Anora kept the coffee coming and made more soda bread. The rains held off for the day. A weak sun sent down beams of light to dance upon the ripples in the river current.
Near sundown, the traffic slowed. The Willa Jane sat abandoned, moored fast at the Takenah landing, her crew gone to partake of Takenah’s entertainment. Next to the bow of the Willa Jane sat the idle ferry. Her tormentor, arms folded across his chest, sat with his back against the rudder, hat pulled down over his face. Anora could hear him snoring from across the river where she stood on the porch.

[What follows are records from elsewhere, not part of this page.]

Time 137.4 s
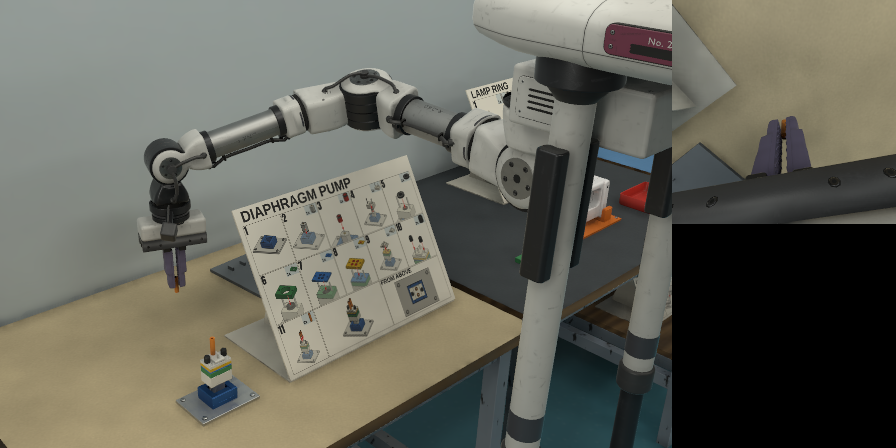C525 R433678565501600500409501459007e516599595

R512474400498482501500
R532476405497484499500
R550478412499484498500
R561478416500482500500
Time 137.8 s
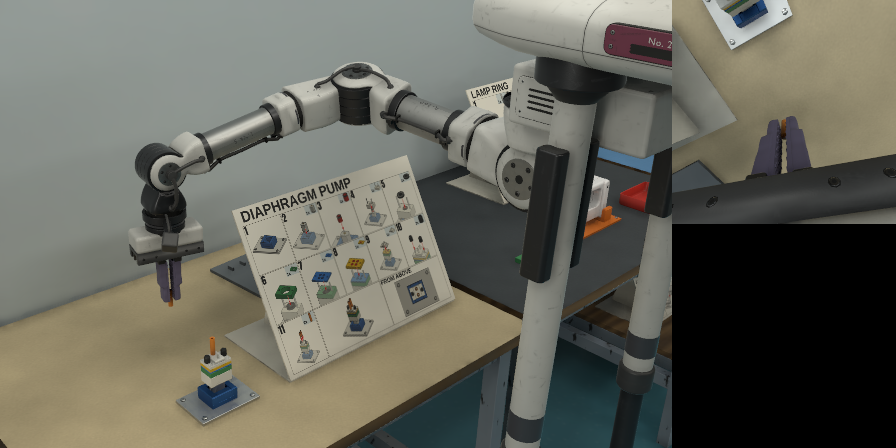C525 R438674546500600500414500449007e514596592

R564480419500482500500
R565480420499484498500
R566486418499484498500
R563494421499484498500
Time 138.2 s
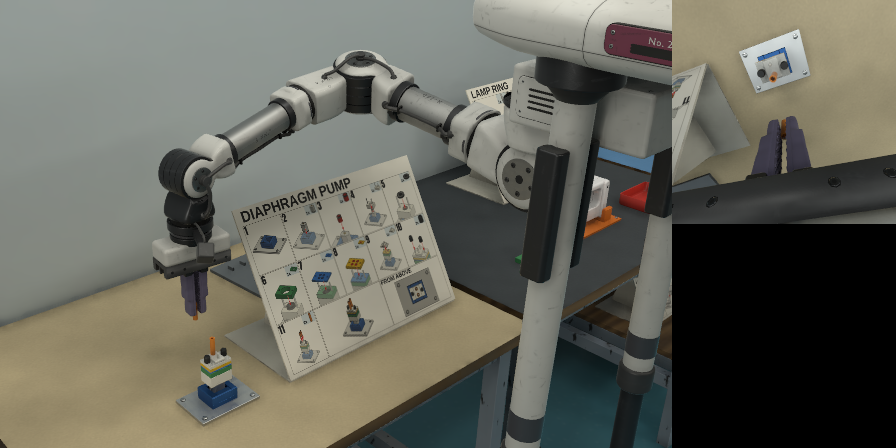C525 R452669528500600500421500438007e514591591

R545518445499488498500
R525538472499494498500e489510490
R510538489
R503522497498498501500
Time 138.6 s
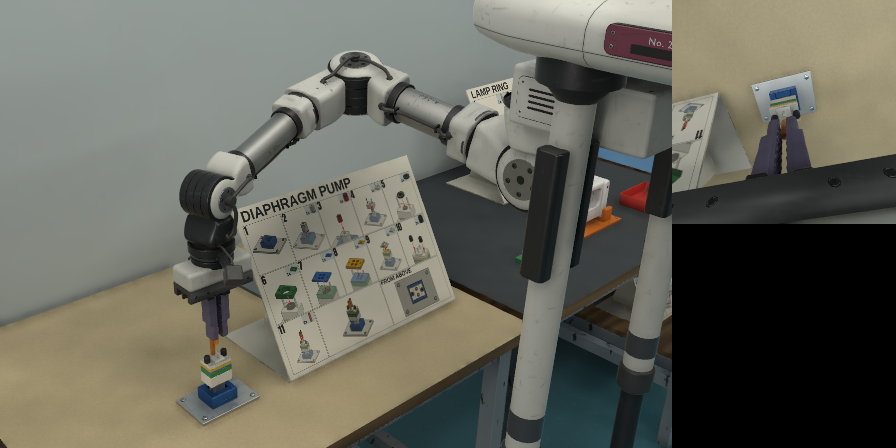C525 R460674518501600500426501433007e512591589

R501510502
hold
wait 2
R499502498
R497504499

A cowboy, dressed in a heavy, black canvas duster that hung to the tops of his boots, came down the bank from Takenah, leading two pack mules and his buckskin horse. Glancing up, she watched her tormentor rise slowly to his feet to crank up the ramp before he rang the bell twice. The cable lines started moving, and the ferry started across the river. Anora hung back in the shadows of the doorway, holding a bucket of goat’s milk to her chest.
The cowboy stood at the low rail to the side, watching the current pass under the raft. He had to shout to be heard, his voice echoing up and down the river. She’d heard that voice before. But where and when?